"I just (almost) finished reading AN INTRODUCTION TO DATABASE SYSTEMS, 8th Ed. and I have a bit of a problem with view updatability. I'll try and explain with an example and I would be pleased if I could get some clarifications.
Let R1 be a base relation (NAME,QUALITY), with the semantics that every occurring tuple indicates that the person with the name in question has the quality in question. That is, the entity rule in the corresponding relation predicate (RP) is something like "Person identified by name (NAME) has quality (QUALITY)."
Let R2 be a similar base relation (NAME, FUNCTION), with the corresponding rule "Person identified by name (NAME) has function (FUNCTION)."Tuples in R1 could indicate that "Chris Date has smartness.", or "George Bush has linguistic difficulties." Tuples in R2 could indicate that "Chris Date has the function database lecturer", or "George Bush has the function of President of the United States.".
These two relations can be joined, yielding a view whose rule would be something along the lines of "Person identified by name (NAME) has quality (QUALITY) and has function (FUNCTION)." One tuple's proposition in this view might be that "Chris Date has smartness and the function of database lecturer."
Now suppose that Chris Date is tired of being misunderstood, and decides to retire. Implying that Chris Date no longer has a function whatsoever. A user might now observe that the proposition contained in his database (view), is no longer true. He might want to correct this and (if the update is done through this join view) he can obviously only do so by deleting the join tuple that is now false. Now, if I understand your proposed join-delete algorithm correctly, then the system should react by removing both the assertion regarding Chris Date's function *as well as* the assertion regarding Chris Date's quality? Frankly, I can hardly believe this is for real ... Stop giving lectures does not imply stop being smart and vice-versa.

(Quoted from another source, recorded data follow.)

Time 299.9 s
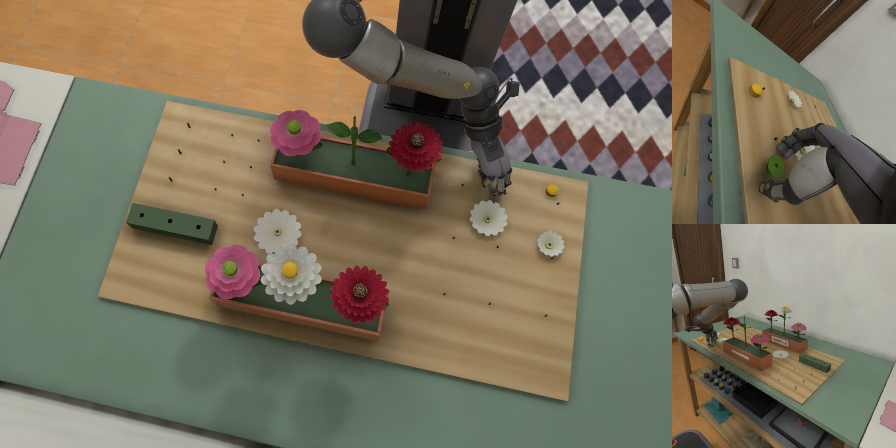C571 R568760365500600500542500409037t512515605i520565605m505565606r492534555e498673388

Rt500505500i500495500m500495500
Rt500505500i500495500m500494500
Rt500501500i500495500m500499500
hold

More generally: deleting a tuple from a join (or intersect or difference for that matter) view, means in fact that the user is saying that "it is not true that both P(A) and P(B) are true."--where P(A) and P(B) are both propositions related to the tuples of the base relations that are joined in the view. Nothing more and nothing less. To deduce from this fact that "both P(A) and P(B) are false" (which is indeed what we mean when we delete "the A part from A and the B part from B"), simply looks like "false reasoning" to me (well, at least in my school days it was labeled that way). I therefore have come to believe that "view updatability" should be allowed to happen IF AND ONLY IF the system has PRECISELY ONE WAY to "resolve" the user's request. You state that this is "highly desirable", but I believe that's not good enough. I believe it should be a sine qua non."
C. J. Date
First of all, let me say that I no longer regard view updating as a fully solved problem. A year ago or so I thought it was--but then Hugh Darwen started to ask some hard questions and I realized I was wrong. (David McGoveran will probably disagree with me here.) That said, I remain optimistic that the problem is solvable.
That said, I remain optimistic that the problem is solvable. The discussion in my 8th Ed. is generally along the right lines, though it gets some of the details wrong. One important piece of the puzzle that wasn't mentioned in the 8th edition is what I and Darwen introduced as The Assignment Principle (Ed. Note: For CJD's current position see).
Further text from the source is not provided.